明神宗萬曆叁年(1575),真可禅師前往嵩山少林寺,參禮大千常潤禅師,請求印可。剛到少林寺,正趕上常潤禅師上常說法,爲大衆講解禅宗公案。真可禅師以爲常潤禅師以口耳爲心印,以帕子爲真傳,遂感歎道:“西來意固如是耶?”于是決定不入參請,旋即回到南方。

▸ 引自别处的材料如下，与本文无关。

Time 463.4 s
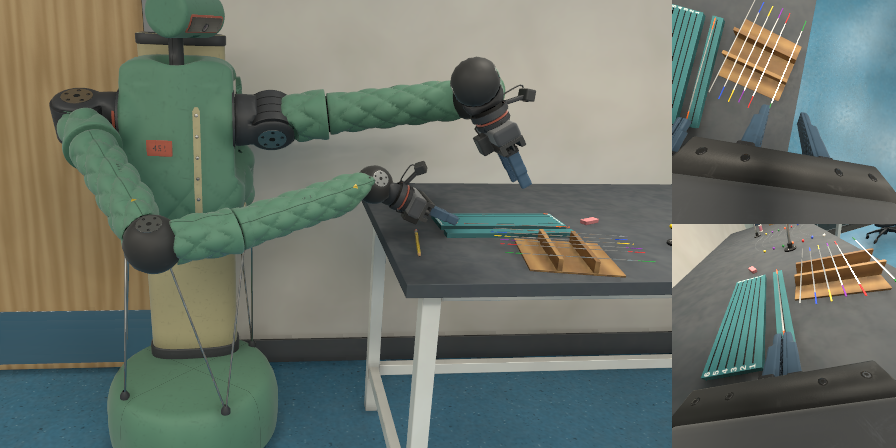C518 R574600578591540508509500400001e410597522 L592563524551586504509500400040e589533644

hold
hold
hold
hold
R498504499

在嘉興,真可禅師看到古楞嚴寺久已荒廢,被當地的大戶人家占用,變爲園亭,心生感慨,曾作詩詠道:“明月一輪簾外冷,夜深曾照坐禅人”。于是他四處活動,發心修複。在五臺居士的護持下,古楞嚴寺很快修複一新。真可禅師後應五臺居士之弟雲臺居士的邀請,撰聯雲:“若不究心,坐禅徒增業苦;如能護念,罵佛猶益真修。”
真可禅師曾經感歎法道陵遲,綱宗墮地,自誓要以荷擔大法爲己任。他認爲,以往所刻大藏經,卷帙浩大,不便于普及,于是四處奔走央告,寡資招賢,雕刻方冊大藏經,以便流通。真可禅師在世時,此藏尚未完成。後人秉其遺願,繼續雕刻,至清初才完成,是爲《徑山藏》。

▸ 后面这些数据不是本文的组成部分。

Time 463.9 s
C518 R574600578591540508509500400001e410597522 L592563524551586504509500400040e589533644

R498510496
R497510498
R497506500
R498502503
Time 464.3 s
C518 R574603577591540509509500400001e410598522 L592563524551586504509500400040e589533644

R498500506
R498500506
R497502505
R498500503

真可禅師與憨清禅師交往甚爲密切。二人曾商定共修明代《傳燈錄》。後因憨山大師被告以私建寺院之罪,被捕入獄,此事終成泡影。萬曆二十八年(1600),南京太守吳寶秀因拒絕執行朝廷征收礦務稅的命令,被彈劾逮捕,其夫人哀憤自缢而死。這兩件事對真可禅師的刺激甚大。他曾經感慨道:“憨山不歸,則我出世一大負;礦務不止,則我救世一大負;《傳燈》未續,則我慧命一大負。若釋此叁負,當不複走王舍城矣。”

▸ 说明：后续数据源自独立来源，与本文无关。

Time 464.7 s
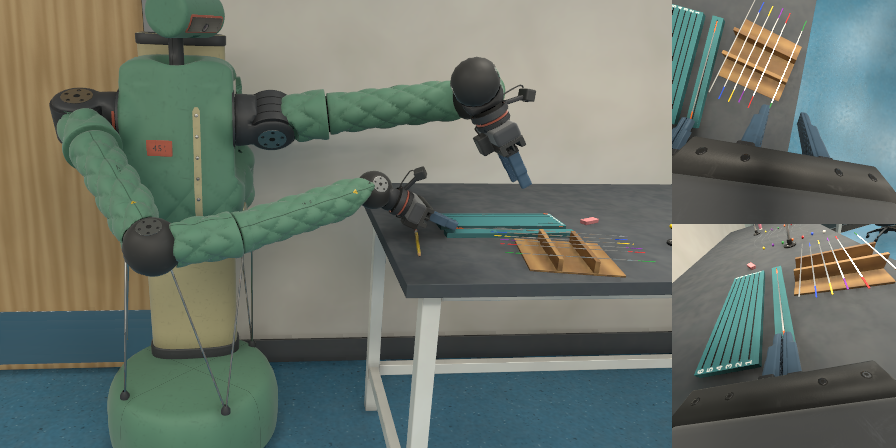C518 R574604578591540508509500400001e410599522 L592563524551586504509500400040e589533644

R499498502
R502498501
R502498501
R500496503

此語後被傳到宦官的耳朵裏,他們欲置真可禅師于死地。萬曆叁十一年,真可禅師因“妖書”事件,遭誣陷被捕入獄,幾經拷問,始終不屈。後來雖查無實據,但是執政者仍不放過他,將他定爲死罪。真可禅師聽說過,遂說偈雲:
“一笑由來別有因,那知大塊不容塵。
從茲收拾娘生足,鐵橛花開不待春。”
又雲:“世法若此,久住何爲!”
于是,真可禅師便索湯沐浴,囑咐侍者性田道:“吾去矣,幸謝江南諸護法!”
性田侍者聞言,痛哭不已。真可禅師呵斥道:“爾侍余二十年,仍作此去就耶?!”
當時,有位姓吳的讀書人亦在場。吳生向真可禅師請問大法。真可禅師遂作偈雲:
“事來方見英雄骨,達老吳生豈夙緣。
我自西歸君自北,多生晤語更冷然。”
說完,便端坐而化。
禦史曹學程聽說真可禅師已坐化,急忙前來探視。他撫摸著真可禅師的手說:“師去得好。”
真可禅師又張開眼睛,向曹禦史一笑而別。一時獄中香氣不絕,六天之後,真可禅師顔色如生。春秋六十一歲。